When the anthrax attacks occurred in the US in October 2001, the LLNL group rushed its prototype pathogen detection system into live use on the East Coast within two days, Slezak said. By early 2003, multiple pathogen assays developed by LLNL and validated by the Centers for Disease Control and Prevention were put into daily use in several cities across the country as part of the Department of Homeland Security’s BioWatch program. One autonomous pathogen detection unit is placed smack in the middle of Times Square in New York, and looks like a discarded refrigerator. Slezak said that although the New York Police Department feared the system would be vandalized, dismantled, or shot at, the worst thing to befall the system is a scribbled note on the side asking, “What is it?”

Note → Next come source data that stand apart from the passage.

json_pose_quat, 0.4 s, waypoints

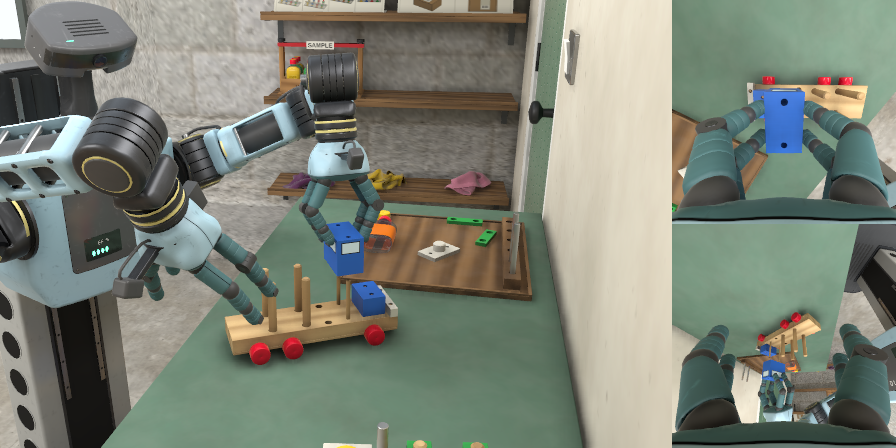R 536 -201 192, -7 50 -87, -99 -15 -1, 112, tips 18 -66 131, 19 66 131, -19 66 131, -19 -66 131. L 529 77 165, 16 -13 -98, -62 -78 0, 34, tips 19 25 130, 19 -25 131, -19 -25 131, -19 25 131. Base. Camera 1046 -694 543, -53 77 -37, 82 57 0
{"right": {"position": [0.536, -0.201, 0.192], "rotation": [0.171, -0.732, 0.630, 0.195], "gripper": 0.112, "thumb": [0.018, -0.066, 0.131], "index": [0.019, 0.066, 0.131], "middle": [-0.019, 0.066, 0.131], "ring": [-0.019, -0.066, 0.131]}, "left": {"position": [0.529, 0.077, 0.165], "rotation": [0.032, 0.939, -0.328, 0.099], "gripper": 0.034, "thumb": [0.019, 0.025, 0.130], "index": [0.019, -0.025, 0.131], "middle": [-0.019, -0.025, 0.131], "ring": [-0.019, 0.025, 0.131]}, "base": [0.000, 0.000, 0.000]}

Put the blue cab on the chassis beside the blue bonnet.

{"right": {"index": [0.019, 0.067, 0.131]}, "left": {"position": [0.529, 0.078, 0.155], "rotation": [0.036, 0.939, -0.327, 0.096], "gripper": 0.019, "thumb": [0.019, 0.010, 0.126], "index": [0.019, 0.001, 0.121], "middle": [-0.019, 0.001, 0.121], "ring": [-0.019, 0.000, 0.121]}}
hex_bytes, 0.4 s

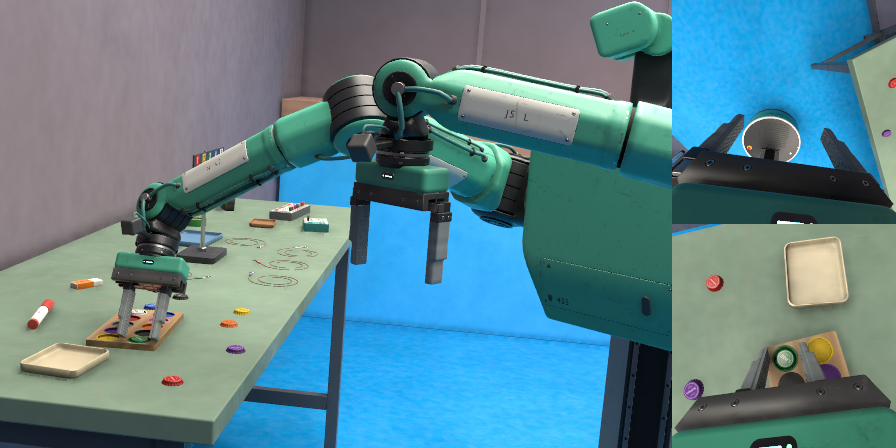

Slezak said that the LLNL team is currently working on a much smaller version of the system it calls the “bio-briefcase.” Ultimately, the goal is to create a “bio-smoke alarm” for widespread use.
Most recently, the LLNL group provided its signatures for the SARS virus to the US Army Medical Research Institute of Infectious Diseases for testing. While unable to disclose details of other pathogens his group is studying, Slezak was able to sum up its mission succinctly: “If it affects humans, agriculture, or Congress, we need to know about it.”